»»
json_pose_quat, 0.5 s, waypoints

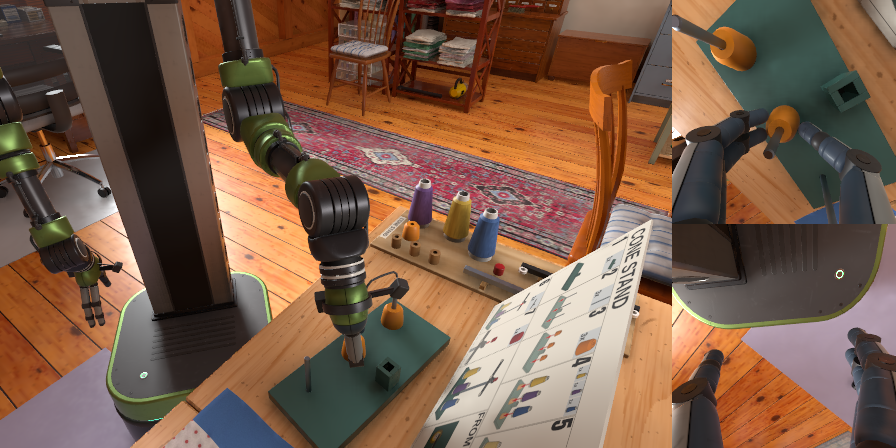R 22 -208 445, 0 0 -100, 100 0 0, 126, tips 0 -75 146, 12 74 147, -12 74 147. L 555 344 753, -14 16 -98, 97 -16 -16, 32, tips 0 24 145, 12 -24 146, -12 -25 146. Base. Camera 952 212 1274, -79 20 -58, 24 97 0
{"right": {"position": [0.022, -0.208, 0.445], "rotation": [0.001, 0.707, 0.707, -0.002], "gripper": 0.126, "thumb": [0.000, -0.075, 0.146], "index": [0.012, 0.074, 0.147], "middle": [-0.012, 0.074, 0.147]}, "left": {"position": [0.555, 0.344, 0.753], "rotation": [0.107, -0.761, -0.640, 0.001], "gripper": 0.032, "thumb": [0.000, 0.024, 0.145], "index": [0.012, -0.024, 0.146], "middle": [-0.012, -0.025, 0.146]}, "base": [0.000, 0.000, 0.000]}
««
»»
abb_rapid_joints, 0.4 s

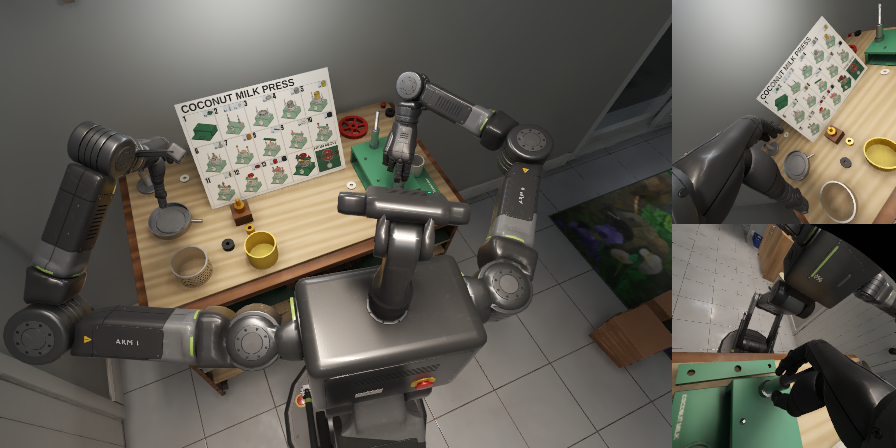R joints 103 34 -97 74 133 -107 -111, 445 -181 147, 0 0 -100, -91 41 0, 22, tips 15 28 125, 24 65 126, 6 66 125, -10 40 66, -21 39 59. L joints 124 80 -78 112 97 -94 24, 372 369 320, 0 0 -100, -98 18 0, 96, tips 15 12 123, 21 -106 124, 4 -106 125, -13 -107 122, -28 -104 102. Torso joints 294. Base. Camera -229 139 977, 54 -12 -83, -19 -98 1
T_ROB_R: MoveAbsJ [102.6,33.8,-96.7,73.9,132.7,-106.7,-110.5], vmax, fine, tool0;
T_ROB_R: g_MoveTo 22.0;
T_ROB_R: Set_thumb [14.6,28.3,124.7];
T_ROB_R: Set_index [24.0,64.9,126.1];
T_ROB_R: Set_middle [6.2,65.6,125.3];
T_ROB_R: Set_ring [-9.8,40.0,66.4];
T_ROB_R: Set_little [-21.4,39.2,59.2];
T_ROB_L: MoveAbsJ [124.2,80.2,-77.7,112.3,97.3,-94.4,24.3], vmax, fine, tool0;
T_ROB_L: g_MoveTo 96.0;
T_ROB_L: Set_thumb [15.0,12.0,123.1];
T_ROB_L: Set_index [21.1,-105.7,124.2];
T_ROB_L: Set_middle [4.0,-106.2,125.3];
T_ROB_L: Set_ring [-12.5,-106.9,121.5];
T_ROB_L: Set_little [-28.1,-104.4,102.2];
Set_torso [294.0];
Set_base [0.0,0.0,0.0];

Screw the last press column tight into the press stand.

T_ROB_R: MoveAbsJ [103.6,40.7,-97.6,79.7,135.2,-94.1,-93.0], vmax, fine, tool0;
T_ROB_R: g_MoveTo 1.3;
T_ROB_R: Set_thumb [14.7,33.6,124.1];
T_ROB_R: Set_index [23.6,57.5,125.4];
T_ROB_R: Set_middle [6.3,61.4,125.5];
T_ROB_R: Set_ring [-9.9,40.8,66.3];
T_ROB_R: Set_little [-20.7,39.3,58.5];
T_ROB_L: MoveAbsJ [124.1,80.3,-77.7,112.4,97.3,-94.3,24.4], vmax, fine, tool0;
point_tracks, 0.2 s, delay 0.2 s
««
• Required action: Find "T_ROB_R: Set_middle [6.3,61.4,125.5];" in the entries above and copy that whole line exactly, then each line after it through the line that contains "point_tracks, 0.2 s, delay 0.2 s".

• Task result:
T_ROB_R: Set_middle [6.3,61.4,125.5];
T_ROB_R: Set_ring [-9.9,40.8,66.3];
T_ROB_R: Set_little [-20.7,39.3,58.5];
T_ROB_L: MoveAbsJ [124.1,80.3,-77.7,112.4,97.3,-94.3,24.4], vmax, fine, tool0;
point_tracks, 0.2 s, delay 0.2 s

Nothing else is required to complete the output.